El niño revive en cámara lenta la pelota golpeando la preciosa vasija y ahora la mira con desconcierto quebrada en el piso. Quiere devolver el tiempo, desea que nunca hubiese estado jugando con la pelota.
El hombre ve la sangre. Estaba enojado, pero ahora está asustado. No quería hacerlo, pero la otra persona yace en el suelo sin vida. La conciencia acusa y la pregunta resuena sin parar: “¿Qué es lo que has hecho?”
Sea por algo sencillo, como la vasija rota, o algo muy grave, como un asesinato, y por una cantidad de razones más, esta pregunta puede sonar en nuestra conciencia una y otra vez. No podemos retroceder el tiempo, ya no se pueden cambiar las cosas. Casi seguro que lo primero que hace es buscar la manera de esconder lo que ocurrió, que nadie se dé cuenta. Se recogen los pedazos rotos de la vasija y se esconden. Se oculta el cuerpo y se deshace del arma.
Pero, aunque nadie se entere, igual sigue la culpa en la conciencia.
Es la tendencia natural al pecado
Justificados, pues, por la fe, tenemos paz para con Dios por medio de nuestro Señor JesucristoEn el principio, esta misma pregunta se la hizo Dios a Eva. Adán y Eva comieron del fruto prohibido por Dios. Desobedecieron. La conciencia les acusó e inmediatamente trataron de ocultar los hechos y evitar las consecuencias. “Entonces fueron abiertos los ojos de ambos, y conocieron que estaban desnudos; entonces cosieron hojas de higuera, y se hicieron delantales” (Génesis 3:7). El que sea la tendencia natural no significa que esté bien.
Por supuesto, a Dios no podían engañar. “Entonces Jehová Dios dijo a la mujer: ¿Qué es lo que has hecho? Y dijo la mujer: La serpiente me engañó, y comí” (Génesis 3:13). ¡Qué descaro! Tratar de evadir su responsabilidad frente al Dios justo. Nada funcionó. El pecado había sido cometido, Dios estaba al tanto (como siempre lo está). Había que enfrentar las consecuencias.
La conciencia culpable
El rey David describe esto mismo luego del pecado de adulterio con Betsabé. Pensaba que podía salirse con la suya y montar todo un teatro que hiciera parece que todo estaba en orden (puedes leer la historia completa en 2 Samuel 11 y 12). Al final fue enfrentado por el profeta Natán, enviado por Dios. Sin embargo, durante el tiempo que mantuvo las cosas en silencio no le fue bien. Veamos lo que dice: “Mientras callé, se envejecieron mis huesos en mi gemir todo el día. Porque de día y de noche se agravó sobre mí tu mano; se volvió mi verdor en sequedades de verano” (Salmo 32:3-4).
Enfrentar la realidad
Esto es extremadamente difícil, tanto para el niño que tiene que ir a decirle a su mamá que fue él quien rompió la vasija, como para el criminal que debe entregarse a la justicia para ser condenado. Igualmente, difícil es para aquel que debe arrepentirse de sus pecados y admitir delante de Dios que es un pecador. ¿Lo ha hecho usted? Declararse culpable. Quizás dirás: “no tiene sentido, ¿qué se gana con eso?” Mucho.

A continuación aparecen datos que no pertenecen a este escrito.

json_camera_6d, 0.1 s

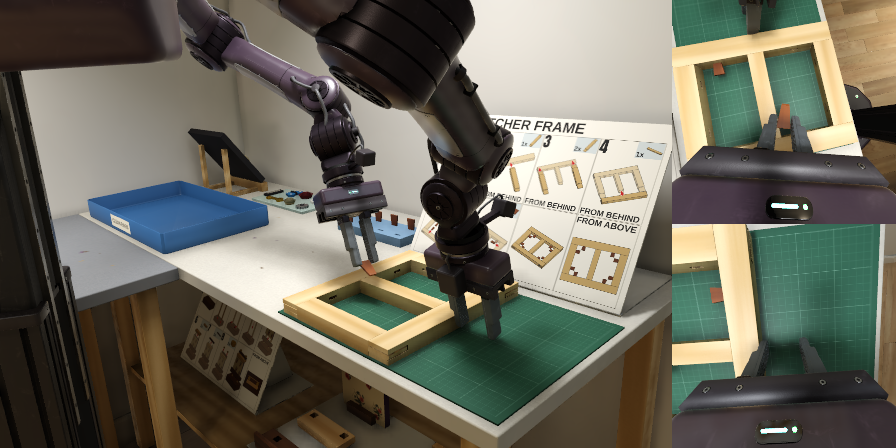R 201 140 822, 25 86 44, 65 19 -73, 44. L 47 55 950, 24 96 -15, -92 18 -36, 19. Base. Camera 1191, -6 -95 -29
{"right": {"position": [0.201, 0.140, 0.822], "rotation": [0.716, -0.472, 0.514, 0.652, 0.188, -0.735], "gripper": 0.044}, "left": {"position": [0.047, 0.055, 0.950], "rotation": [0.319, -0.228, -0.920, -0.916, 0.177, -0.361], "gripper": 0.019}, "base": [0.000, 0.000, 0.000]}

Hay que enfrentar la realidad de lo ocurrido con sus consecuencias. No hablaremos ya del caso del niño o del homicida, sino más bien del caso suyo delante de Dios. No puede retroceder el tiempo, no puede ocultar sus pecados, ni tampoco evitar sus consecuencias. Necesitas el perdón de Dios por tus pecados.
Cómo tener la paz
Dejo con el lector tres versículos, dejando que la misma Palabra de Dios le hable: “anulando el acta de los decretos que había contra nosotros, que nos era contraria, quitándola de en medio y clavándola en la cruz” (Colosenses 2:14), “y por medio de él reconciliar consigo todas las cosas, así las que están en la tierra como las que están en los cielos, haciendo la paz mediante la sangre de su cruz” (Colosenses 1:20), “Justificados, pues, por la fe, tenemos paz para con Dios por medio de nuestro Señor Jesucristo” (Romanos 5:1).